From the Guidelines
Mupirocin is the primary topical antibiotic recommended for treating localized MRSA skin infections, applied as a 2% ointment to the affected area three times daily for 5-10 days. This recommendation is based on the most recent and highest quality study available, which suggests that mupirocin is effective in treating minor skin infections, such as impetigo, and secondarily infected skin lesions, including those caused by MRSA 1.
Key Points to Consider
- Mupirocin is typically applied as a 2% ointment (brand name Bactroban) to the affected area three times daily for 5-10 days.
- For nasal decolonization, mupirocin is applied inside each nostril twice daily for 5 days.
- Retapamulin (Altabax) is an alternative option for skin infections, applied twice daily for 5 days.
- Topical antibiotics work by disrupting bacterial protein synthesis, preventing MRSA from reproducing.
- It's essential to complete the full course of treatment even if symptoms improve quickly and combine antibiotic treatment with proper wound care, including regular cleaning and covering the infected area to prevent spread to others.
Important Considerations for Treatment
- The use of topical antibiotics, such as mupirocin, should be guided by knowledge of local patterns of susceptibility of S. aureus, especially local rates of MRSA 1.
- For more extensive MRSA infections, topical treatment alone is usually insufficient, and oral antibiotics like trimethoprim-sulfamethoxazole, doxycycline, or linezolid may be necessary 1.
- The choice of antibiotic should be based on the severity of the infection, the presence of systemic illness, and the patient's underlying health status 1.
References to Support Recommendations
The recommendations provided are supported by studies published in reputable journals, including Pediatrics 1 and Clinical Infectious Diseases 1, which emphasize the importance of proper antibiotic use and wound care in the treatment of MRSA infections.
From the Research
Topical Antibiotics for MRSA
- Mupirocin is a topical antibiotic that has been shown to be effective in treating MRSA infections, particularly in burn wounds 2, 3.

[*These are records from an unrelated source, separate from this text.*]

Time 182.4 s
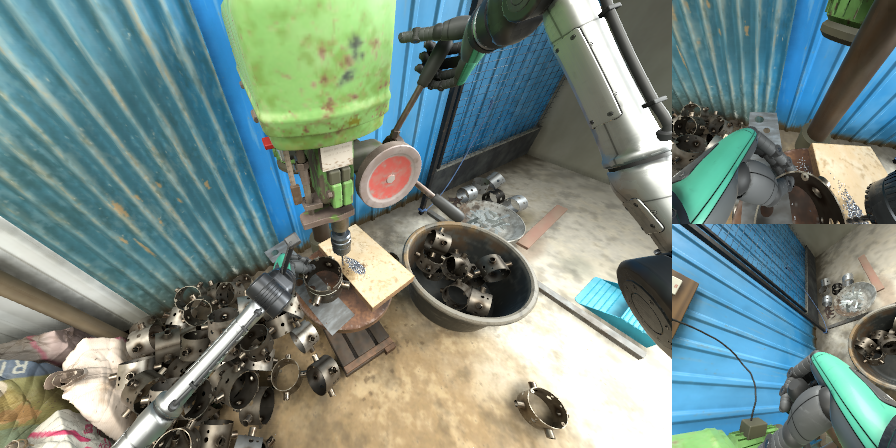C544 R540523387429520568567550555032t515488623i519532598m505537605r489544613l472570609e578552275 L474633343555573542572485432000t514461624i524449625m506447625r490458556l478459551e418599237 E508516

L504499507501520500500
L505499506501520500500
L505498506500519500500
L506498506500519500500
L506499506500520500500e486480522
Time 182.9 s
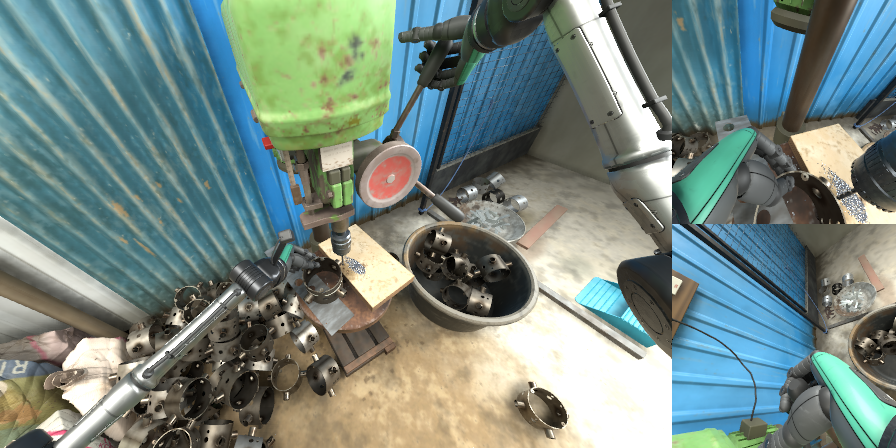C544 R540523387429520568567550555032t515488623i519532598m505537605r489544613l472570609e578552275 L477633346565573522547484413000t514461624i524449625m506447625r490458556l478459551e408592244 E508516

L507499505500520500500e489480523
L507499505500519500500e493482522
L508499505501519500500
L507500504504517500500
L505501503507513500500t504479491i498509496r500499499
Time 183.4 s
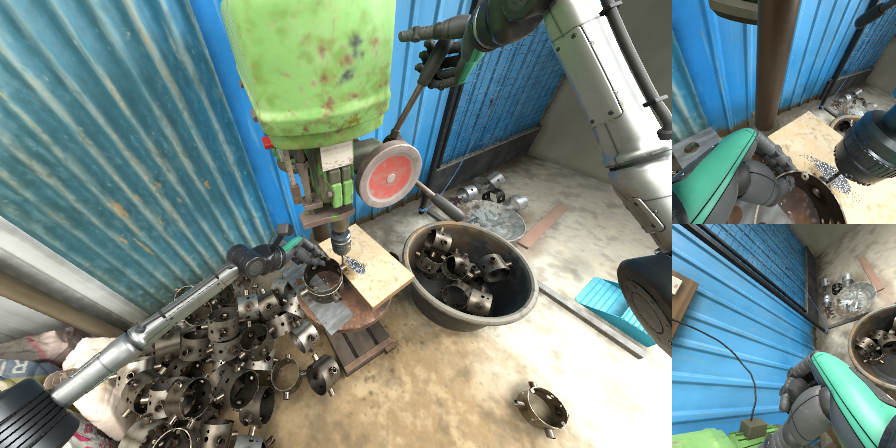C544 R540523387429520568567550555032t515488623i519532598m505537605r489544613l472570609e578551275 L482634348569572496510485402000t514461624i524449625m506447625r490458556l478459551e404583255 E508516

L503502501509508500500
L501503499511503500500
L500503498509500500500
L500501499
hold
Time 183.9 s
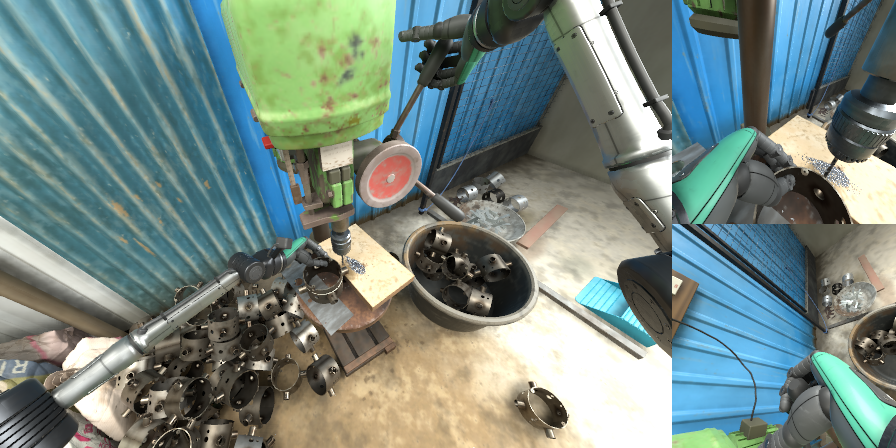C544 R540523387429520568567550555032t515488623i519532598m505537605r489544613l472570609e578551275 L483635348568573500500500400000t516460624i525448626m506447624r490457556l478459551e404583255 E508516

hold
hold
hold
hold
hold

- Studies have demonstrated that mupirocin can eliminate MRSA in burn wounds, with a maximum therapeutic response seen within 4 days 2.
- Mupirocin has been recommended for use on a selective basis, when current prophylactic topical therapy has failed to control MRSA infection in burns of less than 20% of the total body surface area, and for a limited period of 5 days 2.
- However, the emergence of mupirocin resistance, both high- and low-level, has been reported, which can reduce the effectiveness of decolonizing strategies for S. aureus or MRSA 4, 5.
- Retapamulin is another topical antibiotic that has been approved for the treatment of uncomplicated superficial skin infections caused by Staphylococcus aureus (excluding MRSA) and Streptococcus pyogenes, but its efficacy against MRSA is reduced 6.